いつしか | ナノ


▼ 7つ

 サラリ、と髪を撫でられる感覚に椿はふと目を開く。寝起き独特のぼやけた意識と視界に飲み込まれる。体を包んだ風が少し肌寒く、近くにあった温もりに無意識のうちに擦り寄った。丁度良い温度にほっとしていると上から声がかけられた。


「起きたか?」
「………?」


 聞きなれない声にぼんやりと目を開けて僅かに首を傾げる。


「寝惚けてるのか?」


 不意に離れた温もりを追う。キュっと手でとらえ、離さない。


「…白露?」


 困ったような声音にぼんやりと見上げる。
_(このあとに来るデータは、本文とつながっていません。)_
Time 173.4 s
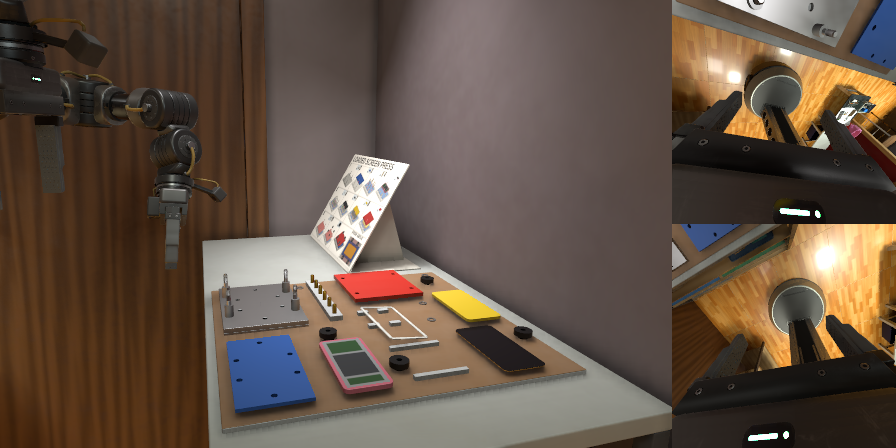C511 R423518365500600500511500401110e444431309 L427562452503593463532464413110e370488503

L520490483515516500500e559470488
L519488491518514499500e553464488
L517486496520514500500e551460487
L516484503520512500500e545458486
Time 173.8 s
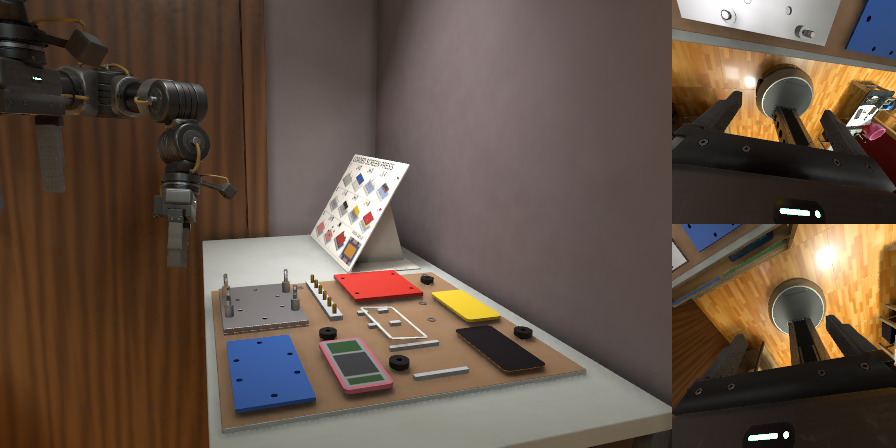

見慣れない整った男の顔にようやく機能停止していた思考が動き始めた。


「ん、わたり、せんぱ…?」


 掠れた声で男の名前を呼ぶ。漸くこの状況を理解した。眠ってしまったのか、とぼんやりと霞がかった思考のままゆっくりと瞬きをする。

「おう、起きれたか?」
「ん」


 コクリと頷き、幾分スッキリした思考を巡らせた。段々とはっきりしてくる頭の中で1つクエスチョンマークが浮いた。


「先輩?」
「なんだ」
「あの、この状況はなんでしょー?」


 椿の状況。それは。


「膝枕?」
「そう、それですー」


 劉牙の膝の上に椿の頭が乗っている。俗に言う"膝枕"だ。下から見ても美形は美形だなとずれた考えが浮かんだ。